I also misunderstood you but it was probably more than half because that IS how my service works. If you are under the legal drinking age and you even admit to (not even show signs of) drinking, that patient will be coerced into going to the hospital. This applies mostly at the large concerts but it does rear it's head in the street sometimes as well. Its an awful policy in my opinion which is not rooted in the patient's best interests at all.

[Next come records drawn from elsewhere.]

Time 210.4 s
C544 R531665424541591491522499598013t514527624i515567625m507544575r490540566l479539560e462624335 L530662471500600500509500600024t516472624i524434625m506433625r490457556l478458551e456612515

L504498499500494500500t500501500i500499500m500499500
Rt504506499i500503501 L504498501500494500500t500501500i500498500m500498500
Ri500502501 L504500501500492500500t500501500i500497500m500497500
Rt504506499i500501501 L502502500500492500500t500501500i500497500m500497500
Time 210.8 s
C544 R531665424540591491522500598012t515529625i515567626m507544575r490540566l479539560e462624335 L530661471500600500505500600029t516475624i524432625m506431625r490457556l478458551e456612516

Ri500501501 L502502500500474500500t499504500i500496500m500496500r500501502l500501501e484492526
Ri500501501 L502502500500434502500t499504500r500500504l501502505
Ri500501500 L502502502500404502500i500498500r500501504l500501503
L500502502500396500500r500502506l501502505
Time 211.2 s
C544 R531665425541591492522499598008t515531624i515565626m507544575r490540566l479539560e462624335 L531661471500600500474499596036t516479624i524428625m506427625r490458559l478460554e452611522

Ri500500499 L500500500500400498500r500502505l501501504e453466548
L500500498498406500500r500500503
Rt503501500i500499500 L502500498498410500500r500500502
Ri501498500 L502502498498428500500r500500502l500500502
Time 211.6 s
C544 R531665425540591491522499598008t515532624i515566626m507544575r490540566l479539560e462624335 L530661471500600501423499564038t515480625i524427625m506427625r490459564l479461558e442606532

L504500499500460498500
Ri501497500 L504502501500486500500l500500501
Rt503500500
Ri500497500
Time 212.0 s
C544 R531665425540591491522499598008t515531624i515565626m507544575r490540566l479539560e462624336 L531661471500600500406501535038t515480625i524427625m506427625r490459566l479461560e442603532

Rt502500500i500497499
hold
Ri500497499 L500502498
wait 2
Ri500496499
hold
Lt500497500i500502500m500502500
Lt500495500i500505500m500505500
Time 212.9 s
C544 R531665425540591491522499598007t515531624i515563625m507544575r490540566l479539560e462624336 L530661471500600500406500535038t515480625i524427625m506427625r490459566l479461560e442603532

however the national guidance i nthe Uk says that events have to minimise impact on regualr health services ...

There is also a difference here in that I work for a private service that has a contract with this concert venue. There is no "impact" on the regular 911 service in the city because these are extra shifts/crews/ambulances specifically assigned to the facility. The number of trucks on the road to answer emergencies does not change. Usually. That doesn't mean that these patients should be transported, imho, though.

Posted

Our policy is to transport. We don't give an intoxicated person the opportunity to say no. If we are called they go! Once we didn't transport an intoxicated person and we wound up back there in an hour, picking up a person who had a head injury due to getting up from the floor, falling back to the floor striking a table and knocking himself out... We then had to transport him by copter to the nearest trauma center only to have him start seizing before the copter arrived. We also had him vomit blood in the ambulance and all over us! We now transport any one who is intoxicated to the hospital... they then become the hospitals responsiblity.

Posted
I don't disagree, that is why I am looking for opinions on the subject. So let me ask you this, would you transport these students ALS or BLS? On a medic/EMT-B truck, would you put the medic in back or the EMT?

I don't get it. If you put the EMT in back, who is going to drive the ambulance? :?